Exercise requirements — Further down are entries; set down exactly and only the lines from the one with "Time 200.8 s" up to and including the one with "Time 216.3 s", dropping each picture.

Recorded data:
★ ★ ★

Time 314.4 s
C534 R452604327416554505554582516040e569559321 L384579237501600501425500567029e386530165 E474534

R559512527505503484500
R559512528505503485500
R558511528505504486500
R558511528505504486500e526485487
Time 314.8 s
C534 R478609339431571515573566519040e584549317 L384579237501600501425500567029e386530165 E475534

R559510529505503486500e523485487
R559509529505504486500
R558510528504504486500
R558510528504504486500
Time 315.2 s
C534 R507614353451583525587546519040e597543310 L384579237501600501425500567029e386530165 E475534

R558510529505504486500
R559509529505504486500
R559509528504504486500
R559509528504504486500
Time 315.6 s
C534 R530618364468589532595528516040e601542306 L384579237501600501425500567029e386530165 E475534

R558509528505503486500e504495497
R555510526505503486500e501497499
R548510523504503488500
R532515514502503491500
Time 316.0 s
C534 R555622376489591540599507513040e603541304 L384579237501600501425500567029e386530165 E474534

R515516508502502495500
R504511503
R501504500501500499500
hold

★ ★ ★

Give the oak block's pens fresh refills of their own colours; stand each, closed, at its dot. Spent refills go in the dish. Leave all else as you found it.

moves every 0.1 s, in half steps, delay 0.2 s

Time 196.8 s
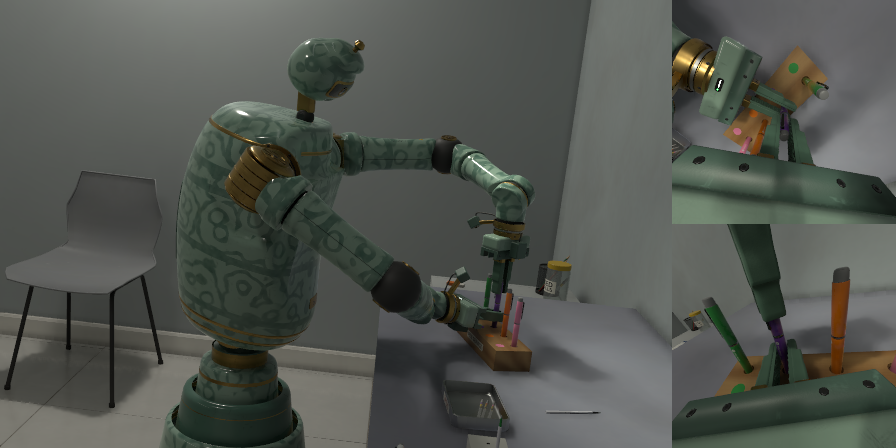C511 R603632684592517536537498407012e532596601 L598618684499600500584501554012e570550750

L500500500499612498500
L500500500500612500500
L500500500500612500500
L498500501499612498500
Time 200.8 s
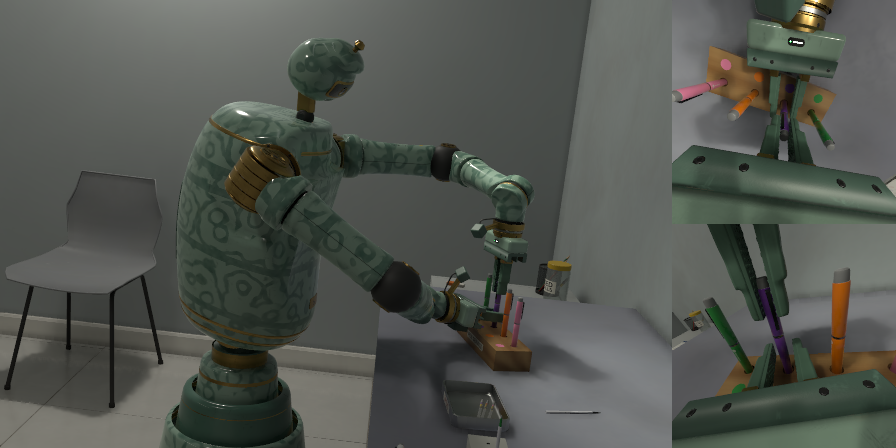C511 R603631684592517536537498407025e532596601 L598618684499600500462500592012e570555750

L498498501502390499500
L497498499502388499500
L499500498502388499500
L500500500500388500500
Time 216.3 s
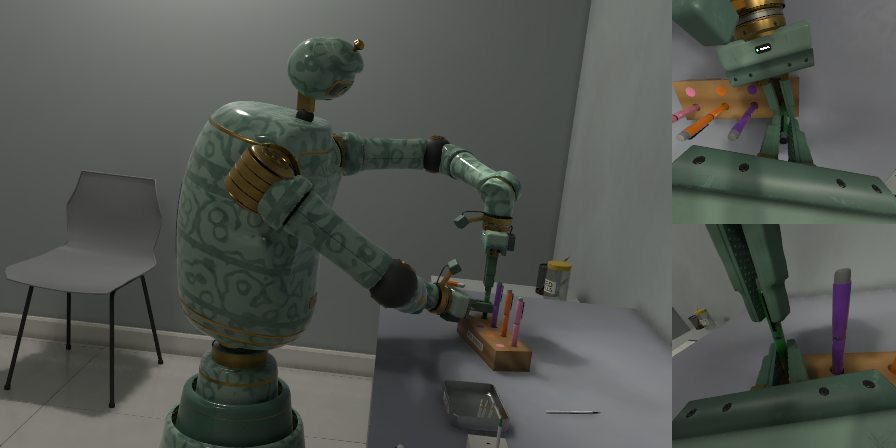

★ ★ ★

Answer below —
Time 200.8 s
C511 R603631684592517536537498407025e532596601 L598618684499600500462500592012e570555750

L498498501502390499500
L497498499502388499500
L499500498502388499500
L500500500500388500500
Time 216.3 s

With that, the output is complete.